Markus “Notch” Persson, the renowned creator of Minecraft, recently ignited a social media discussion by publicly sharing his critical views on NVIDIA’s DLSS (Deep Learning Super Sampling) technology.
Notch firmly stated his belief that DLSS is inherently pointless:
“DLSS is essentially meaningless. You take a graphics card that’s too slow to run a game at an acceptable frame rate, then use THE SAME hardware to run a neural network that generates frames between existing ones.”

This provocative statement quickly drew responses from various developers and tech enthusiasts who attempted to challenge his perspective or simply criticized his apparent lack of understanding.
“Do you even understand how DLSS works? It uses Tensor Cores for DLSS, and it looks far from bad — latency is either absent or almost imperceptible. [Frame generation], yes, that’s a real headache, but not DLSS. DLSS is the future and the best technology ever. Neural rendering is the future.”
— hell_bl00dy
To this, Notch offered a concise dismissal: “Wow, that’s literally the worst opinion ever.”
“It’s crazy when a grown man publicly admits to being stumped by something so simple. But then again, this is the same grown man who wears Mickey Mouse ears.”
— mitch_kawasaki
Notch retorted, “I understand how computations work. You haven’t provided a single argument to refute my statement.”
“It utilizes a separate part of the graphics card specifically for frame generation (Tensor Cores), so it can all work synchronously, and even if it didn’t, creating a ‘fake’ frame is still faster than a real one. It’s unclear why Notch pretends not to understand this.”
— BOENSAW
Notch’s response was sharp: “Are you trying to say there are two types of computations? I’ll laugh at you now. You are an idiot.”

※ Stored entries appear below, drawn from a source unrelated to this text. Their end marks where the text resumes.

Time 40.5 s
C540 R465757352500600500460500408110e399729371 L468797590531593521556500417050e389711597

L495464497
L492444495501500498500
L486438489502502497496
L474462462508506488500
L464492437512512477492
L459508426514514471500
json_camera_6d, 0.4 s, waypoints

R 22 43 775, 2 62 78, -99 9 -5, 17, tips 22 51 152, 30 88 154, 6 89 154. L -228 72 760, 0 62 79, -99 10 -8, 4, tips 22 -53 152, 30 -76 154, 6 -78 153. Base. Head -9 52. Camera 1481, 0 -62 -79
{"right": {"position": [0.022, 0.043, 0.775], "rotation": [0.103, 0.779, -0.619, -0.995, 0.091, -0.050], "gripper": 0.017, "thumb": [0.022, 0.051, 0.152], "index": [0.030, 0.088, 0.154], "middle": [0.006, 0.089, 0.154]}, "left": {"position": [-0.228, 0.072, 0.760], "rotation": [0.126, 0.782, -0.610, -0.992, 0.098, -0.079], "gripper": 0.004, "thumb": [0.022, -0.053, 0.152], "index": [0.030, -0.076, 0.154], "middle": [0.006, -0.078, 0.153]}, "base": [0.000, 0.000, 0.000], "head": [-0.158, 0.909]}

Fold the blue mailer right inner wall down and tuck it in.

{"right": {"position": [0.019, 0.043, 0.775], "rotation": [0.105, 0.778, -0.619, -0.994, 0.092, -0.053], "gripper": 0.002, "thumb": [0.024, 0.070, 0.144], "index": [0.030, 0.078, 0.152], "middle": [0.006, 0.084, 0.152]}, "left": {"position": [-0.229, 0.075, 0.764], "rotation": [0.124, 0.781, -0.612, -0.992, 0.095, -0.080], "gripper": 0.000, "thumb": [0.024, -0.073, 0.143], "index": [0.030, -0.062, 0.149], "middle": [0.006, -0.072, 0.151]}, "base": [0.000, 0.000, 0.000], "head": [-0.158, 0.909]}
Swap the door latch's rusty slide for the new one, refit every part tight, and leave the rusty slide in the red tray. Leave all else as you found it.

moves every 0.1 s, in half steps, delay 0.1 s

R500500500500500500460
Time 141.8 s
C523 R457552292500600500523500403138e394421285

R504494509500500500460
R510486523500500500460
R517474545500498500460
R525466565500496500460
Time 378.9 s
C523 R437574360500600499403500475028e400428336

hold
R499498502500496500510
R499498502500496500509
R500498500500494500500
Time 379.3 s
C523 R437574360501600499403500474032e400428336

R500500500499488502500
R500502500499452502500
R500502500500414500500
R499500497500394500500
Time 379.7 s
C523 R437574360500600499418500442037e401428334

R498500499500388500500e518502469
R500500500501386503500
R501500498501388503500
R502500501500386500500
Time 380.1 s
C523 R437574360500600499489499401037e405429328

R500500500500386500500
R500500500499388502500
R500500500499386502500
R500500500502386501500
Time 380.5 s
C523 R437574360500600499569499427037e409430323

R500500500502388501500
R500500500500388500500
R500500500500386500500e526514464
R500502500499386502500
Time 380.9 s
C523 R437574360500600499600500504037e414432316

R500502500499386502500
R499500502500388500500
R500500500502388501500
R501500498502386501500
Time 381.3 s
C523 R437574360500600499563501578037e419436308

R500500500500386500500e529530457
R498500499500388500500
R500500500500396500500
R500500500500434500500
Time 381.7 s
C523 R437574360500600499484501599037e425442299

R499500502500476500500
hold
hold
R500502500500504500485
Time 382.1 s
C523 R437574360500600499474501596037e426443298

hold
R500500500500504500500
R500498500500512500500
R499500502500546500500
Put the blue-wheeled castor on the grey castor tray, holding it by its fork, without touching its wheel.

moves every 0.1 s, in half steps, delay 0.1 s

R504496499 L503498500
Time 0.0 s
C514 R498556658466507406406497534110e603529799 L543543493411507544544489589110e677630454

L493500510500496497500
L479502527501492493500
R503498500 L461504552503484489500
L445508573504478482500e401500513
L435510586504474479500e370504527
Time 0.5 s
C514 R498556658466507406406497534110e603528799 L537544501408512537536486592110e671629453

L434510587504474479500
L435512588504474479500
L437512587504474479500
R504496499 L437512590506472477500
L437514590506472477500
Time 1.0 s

“You’re talking about frame generation, don’t call it ‘DLSS.’ DLSS is a suite of technologies, like Super Resolution, which is very commonly used. I don’t use Frame Generation myself – I think it’s not quite good enough yet for the games I play. However, Reflex 2 with Frame Warp might change that. Nevertheless, it’s perfectly reasonable to use neural rendering to fill the gaps when pure rasterization isn’t evolving fast enough.”
— TruthByRockwell
Notch has not yet responded to this specific argument.